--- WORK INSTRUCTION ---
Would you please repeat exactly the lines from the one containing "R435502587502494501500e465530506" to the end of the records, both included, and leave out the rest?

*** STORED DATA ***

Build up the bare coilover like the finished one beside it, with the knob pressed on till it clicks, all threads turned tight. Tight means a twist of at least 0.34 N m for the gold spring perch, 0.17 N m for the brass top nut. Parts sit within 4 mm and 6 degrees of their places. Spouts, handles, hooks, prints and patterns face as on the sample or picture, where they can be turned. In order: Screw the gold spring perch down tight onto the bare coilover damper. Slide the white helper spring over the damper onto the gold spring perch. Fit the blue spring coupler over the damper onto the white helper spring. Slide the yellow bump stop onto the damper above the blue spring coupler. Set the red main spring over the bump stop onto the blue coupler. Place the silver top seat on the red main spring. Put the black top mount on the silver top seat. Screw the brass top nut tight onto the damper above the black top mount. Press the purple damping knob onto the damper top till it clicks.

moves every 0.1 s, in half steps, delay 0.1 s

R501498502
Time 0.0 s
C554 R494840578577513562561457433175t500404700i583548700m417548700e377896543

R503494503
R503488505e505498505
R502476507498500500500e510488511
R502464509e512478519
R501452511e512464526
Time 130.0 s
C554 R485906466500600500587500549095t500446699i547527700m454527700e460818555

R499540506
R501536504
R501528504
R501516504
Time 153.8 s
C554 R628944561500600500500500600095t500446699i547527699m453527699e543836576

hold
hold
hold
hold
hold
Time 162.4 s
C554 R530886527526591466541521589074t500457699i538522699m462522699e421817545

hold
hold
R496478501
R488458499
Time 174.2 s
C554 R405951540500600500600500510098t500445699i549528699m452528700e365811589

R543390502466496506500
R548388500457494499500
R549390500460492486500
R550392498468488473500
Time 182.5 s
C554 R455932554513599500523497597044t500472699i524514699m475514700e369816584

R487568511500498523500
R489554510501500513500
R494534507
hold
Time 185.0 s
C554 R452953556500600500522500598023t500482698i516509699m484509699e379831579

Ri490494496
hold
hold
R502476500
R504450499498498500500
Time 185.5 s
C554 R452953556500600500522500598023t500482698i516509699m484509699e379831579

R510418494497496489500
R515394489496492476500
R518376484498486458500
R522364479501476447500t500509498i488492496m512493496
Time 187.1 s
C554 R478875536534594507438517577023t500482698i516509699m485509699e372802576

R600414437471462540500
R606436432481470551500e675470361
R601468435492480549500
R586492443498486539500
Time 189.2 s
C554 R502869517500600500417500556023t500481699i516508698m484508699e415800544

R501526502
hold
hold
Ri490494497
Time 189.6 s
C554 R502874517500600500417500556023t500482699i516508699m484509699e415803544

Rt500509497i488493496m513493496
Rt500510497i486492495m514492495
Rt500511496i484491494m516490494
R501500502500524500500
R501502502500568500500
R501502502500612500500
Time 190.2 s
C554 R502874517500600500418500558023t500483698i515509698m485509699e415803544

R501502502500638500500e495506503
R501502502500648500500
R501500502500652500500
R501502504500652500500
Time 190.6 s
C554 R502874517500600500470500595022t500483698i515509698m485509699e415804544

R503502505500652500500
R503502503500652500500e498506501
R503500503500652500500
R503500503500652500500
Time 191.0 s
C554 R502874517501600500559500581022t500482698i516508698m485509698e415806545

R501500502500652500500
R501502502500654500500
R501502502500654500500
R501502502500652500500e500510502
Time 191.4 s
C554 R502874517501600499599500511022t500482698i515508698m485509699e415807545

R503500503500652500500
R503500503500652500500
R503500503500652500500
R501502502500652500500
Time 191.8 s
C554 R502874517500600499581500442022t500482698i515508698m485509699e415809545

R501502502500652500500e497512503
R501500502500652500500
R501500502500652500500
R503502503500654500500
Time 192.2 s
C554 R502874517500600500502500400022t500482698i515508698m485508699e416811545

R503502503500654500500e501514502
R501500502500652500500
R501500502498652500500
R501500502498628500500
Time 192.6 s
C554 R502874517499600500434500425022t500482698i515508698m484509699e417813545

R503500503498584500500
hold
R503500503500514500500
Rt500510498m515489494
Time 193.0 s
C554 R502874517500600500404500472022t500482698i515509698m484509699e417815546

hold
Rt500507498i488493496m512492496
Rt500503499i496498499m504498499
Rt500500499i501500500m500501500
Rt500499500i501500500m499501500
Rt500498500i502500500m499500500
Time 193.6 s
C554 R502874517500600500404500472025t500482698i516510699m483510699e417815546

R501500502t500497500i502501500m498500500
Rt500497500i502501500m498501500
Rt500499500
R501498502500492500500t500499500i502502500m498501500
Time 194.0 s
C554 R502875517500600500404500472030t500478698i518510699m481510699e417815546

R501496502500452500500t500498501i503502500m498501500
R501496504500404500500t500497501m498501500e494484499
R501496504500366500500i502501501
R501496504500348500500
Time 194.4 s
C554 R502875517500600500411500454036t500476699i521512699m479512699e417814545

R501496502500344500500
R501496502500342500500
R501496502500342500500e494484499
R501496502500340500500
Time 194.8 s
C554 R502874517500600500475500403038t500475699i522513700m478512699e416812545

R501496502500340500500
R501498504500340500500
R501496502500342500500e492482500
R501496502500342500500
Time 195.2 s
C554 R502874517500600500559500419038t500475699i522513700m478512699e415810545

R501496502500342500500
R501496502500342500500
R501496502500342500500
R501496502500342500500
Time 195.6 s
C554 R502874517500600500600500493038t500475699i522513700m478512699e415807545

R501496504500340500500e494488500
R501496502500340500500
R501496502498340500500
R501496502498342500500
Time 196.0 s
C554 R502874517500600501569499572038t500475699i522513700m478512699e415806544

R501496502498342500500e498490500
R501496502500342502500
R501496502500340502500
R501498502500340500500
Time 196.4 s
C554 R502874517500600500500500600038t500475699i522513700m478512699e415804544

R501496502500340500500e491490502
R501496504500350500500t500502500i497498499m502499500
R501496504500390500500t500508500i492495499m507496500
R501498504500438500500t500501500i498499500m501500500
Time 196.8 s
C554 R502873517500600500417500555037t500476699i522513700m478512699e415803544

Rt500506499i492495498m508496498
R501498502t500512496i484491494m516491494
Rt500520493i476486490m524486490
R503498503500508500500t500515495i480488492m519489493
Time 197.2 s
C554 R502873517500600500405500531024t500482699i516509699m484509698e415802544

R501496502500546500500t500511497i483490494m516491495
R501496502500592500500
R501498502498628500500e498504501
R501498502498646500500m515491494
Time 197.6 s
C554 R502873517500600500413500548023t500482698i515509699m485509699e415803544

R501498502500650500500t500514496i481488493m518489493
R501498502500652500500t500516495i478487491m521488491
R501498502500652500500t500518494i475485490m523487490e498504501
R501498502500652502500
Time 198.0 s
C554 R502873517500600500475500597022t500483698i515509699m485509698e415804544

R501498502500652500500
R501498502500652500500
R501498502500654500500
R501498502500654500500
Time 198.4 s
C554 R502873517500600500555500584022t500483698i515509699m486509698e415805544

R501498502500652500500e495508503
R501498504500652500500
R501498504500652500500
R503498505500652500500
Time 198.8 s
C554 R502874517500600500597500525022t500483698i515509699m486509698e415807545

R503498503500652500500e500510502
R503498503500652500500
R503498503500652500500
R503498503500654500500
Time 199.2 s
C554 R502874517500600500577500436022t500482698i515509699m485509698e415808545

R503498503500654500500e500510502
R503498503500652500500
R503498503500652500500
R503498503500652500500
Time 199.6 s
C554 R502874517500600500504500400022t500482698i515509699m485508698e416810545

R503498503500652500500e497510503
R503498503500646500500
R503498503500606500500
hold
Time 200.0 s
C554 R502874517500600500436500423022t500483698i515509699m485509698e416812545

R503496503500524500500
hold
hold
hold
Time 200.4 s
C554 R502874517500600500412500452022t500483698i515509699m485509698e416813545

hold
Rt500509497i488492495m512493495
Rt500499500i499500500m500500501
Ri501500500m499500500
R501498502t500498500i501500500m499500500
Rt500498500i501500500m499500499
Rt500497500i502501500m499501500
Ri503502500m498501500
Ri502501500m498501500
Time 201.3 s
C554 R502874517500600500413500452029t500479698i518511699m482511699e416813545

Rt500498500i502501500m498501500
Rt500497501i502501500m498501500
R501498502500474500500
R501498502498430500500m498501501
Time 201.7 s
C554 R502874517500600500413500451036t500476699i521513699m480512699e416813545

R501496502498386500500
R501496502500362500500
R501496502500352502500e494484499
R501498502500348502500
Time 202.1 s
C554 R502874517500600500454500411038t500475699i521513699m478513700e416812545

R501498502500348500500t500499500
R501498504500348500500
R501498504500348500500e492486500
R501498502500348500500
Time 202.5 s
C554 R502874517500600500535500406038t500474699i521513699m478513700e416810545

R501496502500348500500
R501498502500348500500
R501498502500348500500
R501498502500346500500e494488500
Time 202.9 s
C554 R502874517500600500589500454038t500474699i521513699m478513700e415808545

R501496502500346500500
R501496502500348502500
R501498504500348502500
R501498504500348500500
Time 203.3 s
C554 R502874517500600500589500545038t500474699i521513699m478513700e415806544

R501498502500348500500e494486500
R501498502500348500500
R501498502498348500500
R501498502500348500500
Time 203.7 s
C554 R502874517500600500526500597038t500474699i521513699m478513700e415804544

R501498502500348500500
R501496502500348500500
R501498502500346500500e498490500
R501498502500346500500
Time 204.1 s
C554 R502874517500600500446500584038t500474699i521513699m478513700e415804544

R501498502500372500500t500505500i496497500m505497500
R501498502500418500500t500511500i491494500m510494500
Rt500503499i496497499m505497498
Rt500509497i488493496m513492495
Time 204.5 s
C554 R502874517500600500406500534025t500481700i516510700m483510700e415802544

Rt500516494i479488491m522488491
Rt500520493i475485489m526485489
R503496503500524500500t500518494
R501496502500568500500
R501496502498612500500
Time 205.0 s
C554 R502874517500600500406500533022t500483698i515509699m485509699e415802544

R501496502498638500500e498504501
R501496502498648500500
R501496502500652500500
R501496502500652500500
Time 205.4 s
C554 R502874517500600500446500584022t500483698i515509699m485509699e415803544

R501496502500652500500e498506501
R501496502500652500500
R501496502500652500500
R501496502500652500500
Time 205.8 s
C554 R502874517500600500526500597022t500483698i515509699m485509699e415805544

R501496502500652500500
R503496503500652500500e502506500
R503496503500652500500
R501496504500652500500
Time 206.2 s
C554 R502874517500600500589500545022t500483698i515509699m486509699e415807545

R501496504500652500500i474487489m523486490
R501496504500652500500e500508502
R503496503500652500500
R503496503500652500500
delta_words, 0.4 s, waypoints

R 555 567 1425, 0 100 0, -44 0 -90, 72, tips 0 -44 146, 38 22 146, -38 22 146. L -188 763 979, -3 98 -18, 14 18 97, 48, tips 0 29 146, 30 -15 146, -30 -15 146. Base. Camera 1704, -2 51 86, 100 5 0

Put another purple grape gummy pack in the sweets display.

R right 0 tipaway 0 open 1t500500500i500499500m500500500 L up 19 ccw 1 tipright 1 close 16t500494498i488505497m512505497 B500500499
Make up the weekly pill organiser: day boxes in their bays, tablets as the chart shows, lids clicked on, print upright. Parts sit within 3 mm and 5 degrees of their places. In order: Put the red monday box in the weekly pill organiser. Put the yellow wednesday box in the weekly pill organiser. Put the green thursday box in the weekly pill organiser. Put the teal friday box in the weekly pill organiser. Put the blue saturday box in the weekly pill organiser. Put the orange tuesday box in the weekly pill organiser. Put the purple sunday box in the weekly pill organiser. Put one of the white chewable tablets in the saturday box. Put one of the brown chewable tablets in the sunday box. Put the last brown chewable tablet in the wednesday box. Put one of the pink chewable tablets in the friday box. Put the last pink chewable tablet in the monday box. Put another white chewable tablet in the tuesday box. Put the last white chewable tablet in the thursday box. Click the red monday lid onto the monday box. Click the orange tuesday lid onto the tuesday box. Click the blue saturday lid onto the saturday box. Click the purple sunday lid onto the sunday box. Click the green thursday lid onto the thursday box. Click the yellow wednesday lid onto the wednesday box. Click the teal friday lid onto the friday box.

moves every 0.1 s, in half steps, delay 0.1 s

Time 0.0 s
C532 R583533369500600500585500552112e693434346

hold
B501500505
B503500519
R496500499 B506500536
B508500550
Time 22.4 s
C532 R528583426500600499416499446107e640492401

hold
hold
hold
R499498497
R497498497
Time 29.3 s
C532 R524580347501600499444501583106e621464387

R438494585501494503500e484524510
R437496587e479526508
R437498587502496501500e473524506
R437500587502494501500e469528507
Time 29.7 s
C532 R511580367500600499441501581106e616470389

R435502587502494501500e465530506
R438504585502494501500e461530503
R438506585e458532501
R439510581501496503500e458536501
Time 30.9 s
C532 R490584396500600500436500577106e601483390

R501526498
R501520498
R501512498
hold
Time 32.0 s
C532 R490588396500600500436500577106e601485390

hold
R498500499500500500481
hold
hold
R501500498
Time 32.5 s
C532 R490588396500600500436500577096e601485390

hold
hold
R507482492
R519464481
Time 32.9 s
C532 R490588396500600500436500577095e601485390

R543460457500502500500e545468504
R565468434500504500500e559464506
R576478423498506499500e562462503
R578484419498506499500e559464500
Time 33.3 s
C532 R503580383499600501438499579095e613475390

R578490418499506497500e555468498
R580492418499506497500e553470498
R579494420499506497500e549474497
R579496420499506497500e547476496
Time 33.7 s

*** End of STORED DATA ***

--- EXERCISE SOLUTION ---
R435502587502494501500e465530506
R438504585502494501500e461530503
R438506585e458532501
R439510581501496503500e458536501
Time 30.9 s
C532 R490584396500600500436500577106e601483390

R501526498
R501520498
R501512498
hold
Time 32.0 s
C532 R490588396500600500436500577106e601485390

hold
R498500499500500500481
hold
hold
R501500498
Time 32.5 s
C532 R490588396500600500436500577096e601485390

hold
hold
R507482492
R519464481
Time 32.9 s
C532 R490588396500600500436500577095e601485390

R543460457500502500500e545468504
R565468434500504500500e559464506
R576478423498506499500e562462503
R578484419498506499500e559464500
Time 33.3 s
C532 R503580383499600501438499579095e613475390

R578490418499506497500e555468498
R580492418499506497500e553470498
R579494420499506497500e549474497
R579496420499506497500e547476496
Time 33.7 s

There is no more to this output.